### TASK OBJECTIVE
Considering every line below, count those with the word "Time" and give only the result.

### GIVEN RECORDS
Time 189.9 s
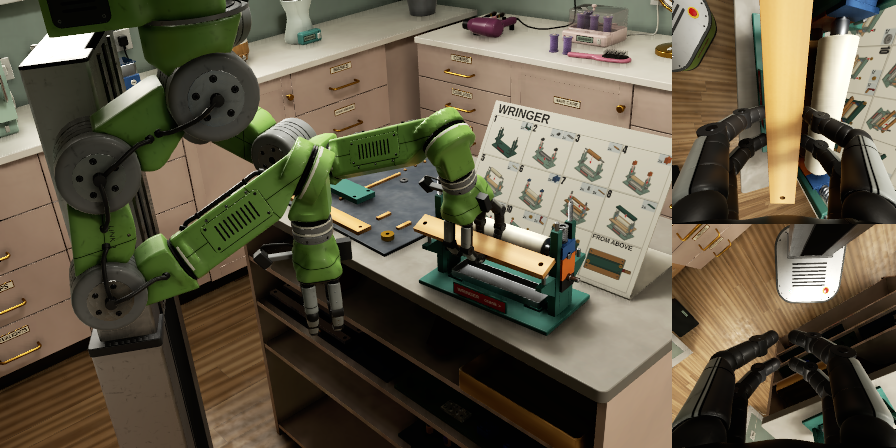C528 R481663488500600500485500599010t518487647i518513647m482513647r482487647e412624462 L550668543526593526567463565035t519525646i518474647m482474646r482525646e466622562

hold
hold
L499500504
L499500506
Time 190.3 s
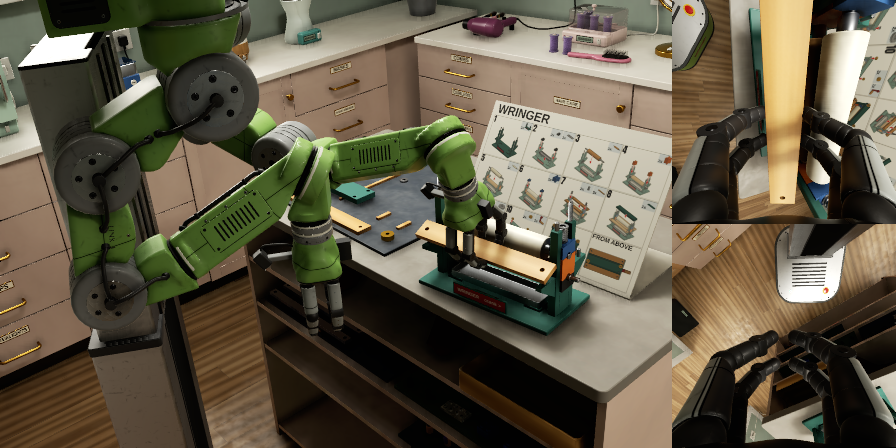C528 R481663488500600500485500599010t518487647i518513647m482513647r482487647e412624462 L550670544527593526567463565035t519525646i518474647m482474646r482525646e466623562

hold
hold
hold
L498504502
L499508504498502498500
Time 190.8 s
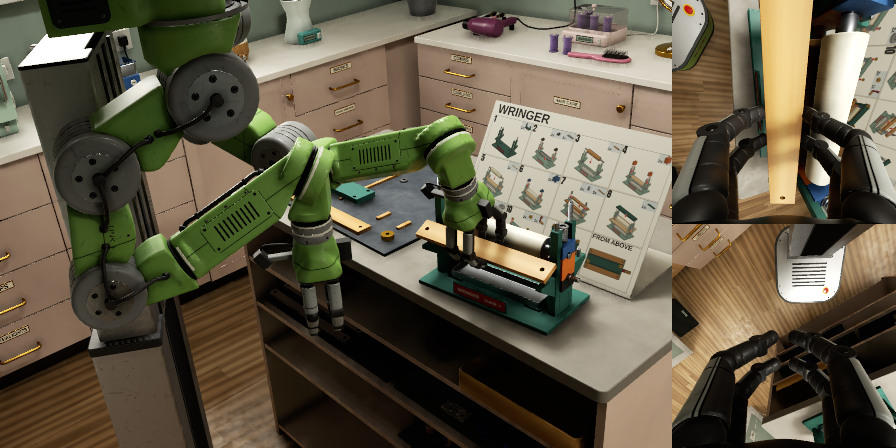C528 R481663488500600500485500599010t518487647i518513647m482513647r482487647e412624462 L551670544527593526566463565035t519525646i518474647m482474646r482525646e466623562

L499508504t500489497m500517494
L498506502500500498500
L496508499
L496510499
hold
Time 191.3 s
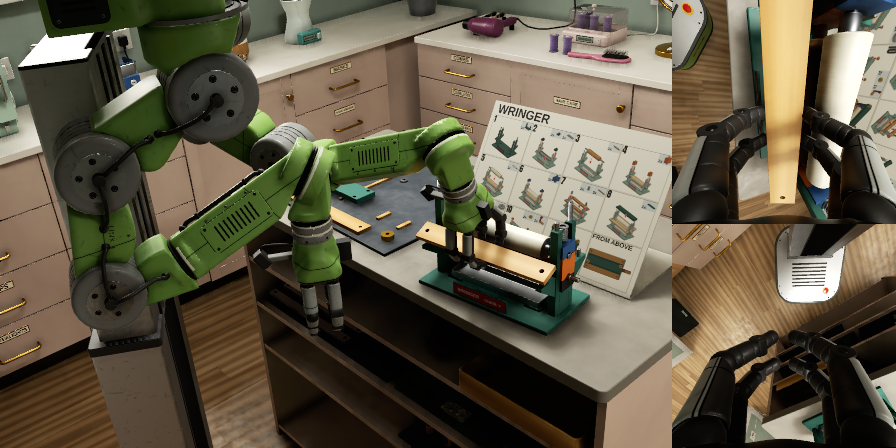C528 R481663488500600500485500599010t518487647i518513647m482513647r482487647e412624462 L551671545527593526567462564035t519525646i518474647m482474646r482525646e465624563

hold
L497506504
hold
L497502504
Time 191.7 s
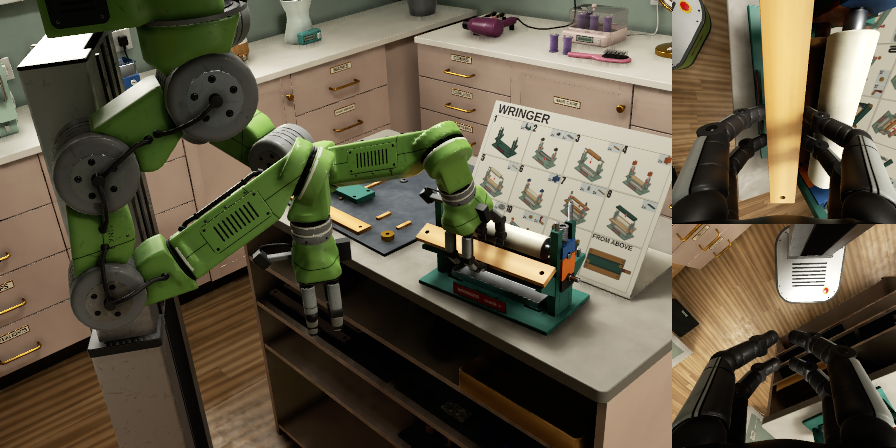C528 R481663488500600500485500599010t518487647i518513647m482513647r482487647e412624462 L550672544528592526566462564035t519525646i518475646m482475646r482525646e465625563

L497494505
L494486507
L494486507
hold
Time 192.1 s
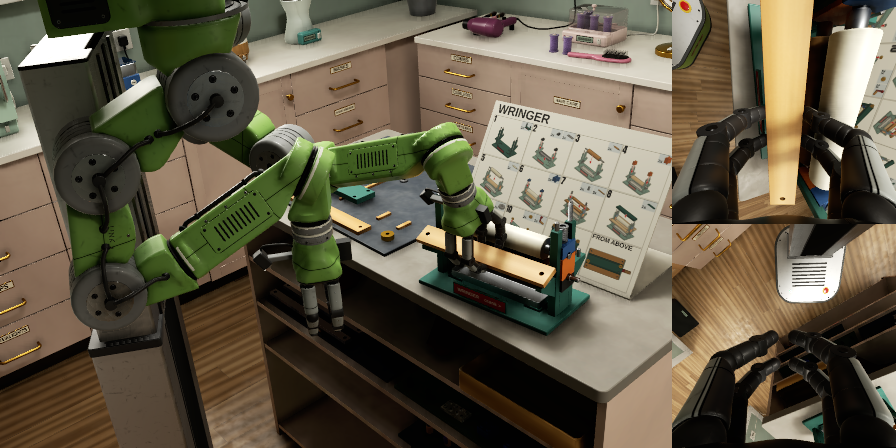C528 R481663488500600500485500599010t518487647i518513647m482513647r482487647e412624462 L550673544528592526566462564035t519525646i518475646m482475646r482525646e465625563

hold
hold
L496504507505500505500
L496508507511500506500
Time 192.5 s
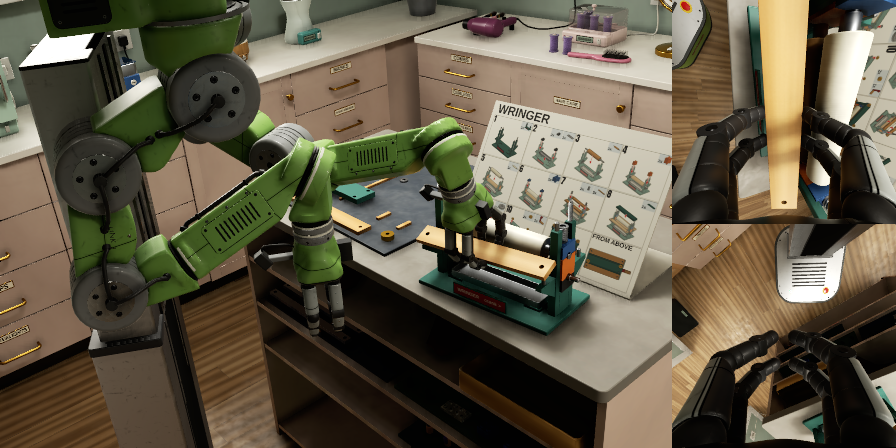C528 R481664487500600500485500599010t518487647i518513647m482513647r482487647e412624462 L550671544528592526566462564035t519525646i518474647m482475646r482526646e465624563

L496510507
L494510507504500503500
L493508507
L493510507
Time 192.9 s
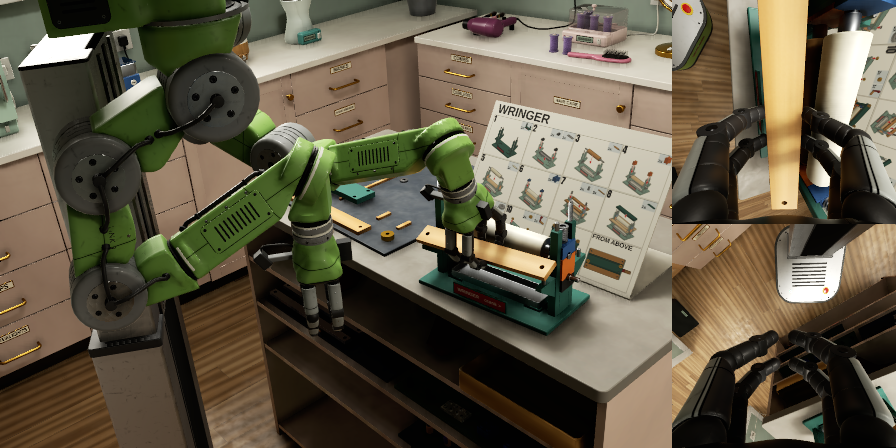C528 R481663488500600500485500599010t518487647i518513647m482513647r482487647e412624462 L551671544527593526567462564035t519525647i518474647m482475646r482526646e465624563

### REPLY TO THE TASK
8